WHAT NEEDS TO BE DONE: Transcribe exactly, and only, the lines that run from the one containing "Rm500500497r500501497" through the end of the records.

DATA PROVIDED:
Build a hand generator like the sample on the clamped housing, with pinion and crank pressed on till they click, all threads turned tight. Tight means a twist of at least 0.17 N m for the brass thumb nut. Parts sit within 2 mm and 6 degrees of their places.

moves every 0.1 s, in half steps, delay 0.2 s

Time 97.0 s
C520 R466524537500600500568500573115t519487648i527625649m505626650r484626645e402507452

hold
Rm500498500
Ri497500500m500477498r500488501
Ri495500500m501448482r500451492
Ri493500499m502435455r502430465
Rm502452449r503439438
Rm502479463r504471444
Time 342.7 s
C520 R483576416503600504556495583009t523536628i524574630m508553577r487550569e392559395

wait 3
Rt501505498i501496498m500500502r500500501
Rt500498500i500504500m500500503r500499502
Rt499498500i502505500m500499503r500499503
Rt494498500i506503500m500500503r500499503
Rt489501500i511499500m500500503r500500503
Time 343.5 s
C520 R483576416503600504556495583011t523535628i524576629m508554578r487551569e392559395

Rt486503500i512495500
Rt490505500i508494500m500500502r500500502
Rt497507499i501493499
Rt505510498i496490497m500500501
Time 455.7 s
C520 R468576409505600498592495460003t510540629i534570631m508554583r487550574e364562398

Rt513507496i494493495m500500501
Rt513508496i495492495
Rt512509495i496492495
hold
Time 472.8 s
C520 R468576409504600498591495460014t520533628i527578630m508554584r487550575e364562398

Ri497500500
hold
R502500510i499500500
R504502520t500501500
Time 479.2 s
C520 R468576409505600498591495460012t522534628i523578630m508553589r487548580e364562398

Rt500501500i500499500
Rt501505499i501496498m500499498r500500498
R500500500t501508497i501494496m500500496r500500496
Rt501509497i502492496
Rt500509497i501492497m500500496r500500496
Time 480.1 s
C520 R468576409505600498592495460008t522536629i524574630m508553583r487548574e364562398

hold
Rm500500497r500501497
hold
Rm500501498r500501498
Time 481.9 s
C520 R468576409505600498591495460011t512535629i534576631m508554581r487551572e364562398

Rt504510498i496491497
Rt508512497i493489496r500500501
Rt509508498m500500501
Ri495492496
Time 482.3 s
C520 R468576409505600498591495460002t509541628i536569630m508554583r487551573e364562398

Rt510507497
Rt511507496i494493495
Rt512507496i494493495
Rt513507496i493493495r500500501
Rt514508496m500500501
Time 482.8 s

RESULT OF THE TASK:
Rm500500497r500501497
hold
Rm500501498r500501498
Time 481.9 s
C520 R468576409505600498591495460011t512535629i534576631m508554581r487551572e364562398

Rt504510498i496491497
Rt508512497i493489496r500500501
Rt509508498m500500501
Ri495492496
Time 482.3 s
C520 R468576409505600498591495460002t509541628i536569630m508554583r487551573e364562398

Rt510507497
Rt511507496i494493495
Rt512507496i494493495
Rt513507496i493493495r500500501
Rt514508496m500500501
Time 482.8 s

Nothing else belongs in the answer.